Evaluating the change in BTMs in conjunction with annual DEXA scans may help guide the physician as to when to resume therapy again from a drug holiday. Currently, the appropriate duration of drug holiday is unknown. Fracture protection may wane after 3–5 years off bisphophonate though there yet may still be some residual effects [24, 25, 30]. One potential approach, though unvalidated, is to reassess after 1–3 years to see if CTX levels are in the mid range of young adults and to then reinitiate bisphosphonate therapy [14]. Physicians may opt to restart bisphosphonate therapy sooner than expected if BTMs levels were to significantly increase or reach pre-treatment levels and/or a decrease in BMD on DEXA scans is noted. On the other hand, if the markers are minimally changed from treatment levels and the BMD does not show a significant change, then potentially one may continue the holiday beyond 1–3 years [39, 42].
Conclusions
Though bisphosphonates are commonly used in prevention of fracture and treatment of osteoporosis in the United States, there remains much controversy surrounding its potential side effects from prolonged use. Until further evidence is published, clear recommendations regarding the length of use and drug holidays are not available. Based on current data, a potential algorithm to guide physicians is proposed (Figure 1). If the patient is at minimal risk for fractures, then a drug holiday potentially may continue with annual monitoring. If the patient has moderate to high risk of fractures, then the drug holiday can vary from 2–5 years depending on their BMD/BTM and fracture status. Furthermore, each bisphosphonate is unique, and the above recommendations may differ for each drug. Finally, it is uncertain at this point whether a drug holiday will prevent the possible complications such as gastrointestinal cancers, atypical fractures, ONJ, and atrial fibrillation.

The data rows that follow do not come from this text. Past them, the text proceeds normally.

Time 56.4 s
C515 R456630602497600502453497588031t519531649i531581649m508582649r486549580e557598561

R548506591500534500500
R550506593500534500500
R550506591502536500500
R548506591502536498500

In conclusion, physicians treating patients with osteoporosis should have a clear discussion with patients prior to starting therapy, explaining the benefits and possible risks involved. The decision on duration of therapy needs to be tailored to the individual patient, with annual assessments of their risk factors, BMD response to therapy, and potentially bone turnover markers. In this way, serious adverse events potentially may be prevented while at the same time striving to maximize benefit from the effective therapies for osteoporosis.
Footnotes
Disclosure
The authors reported no potential conflicts of interest relevant to this article.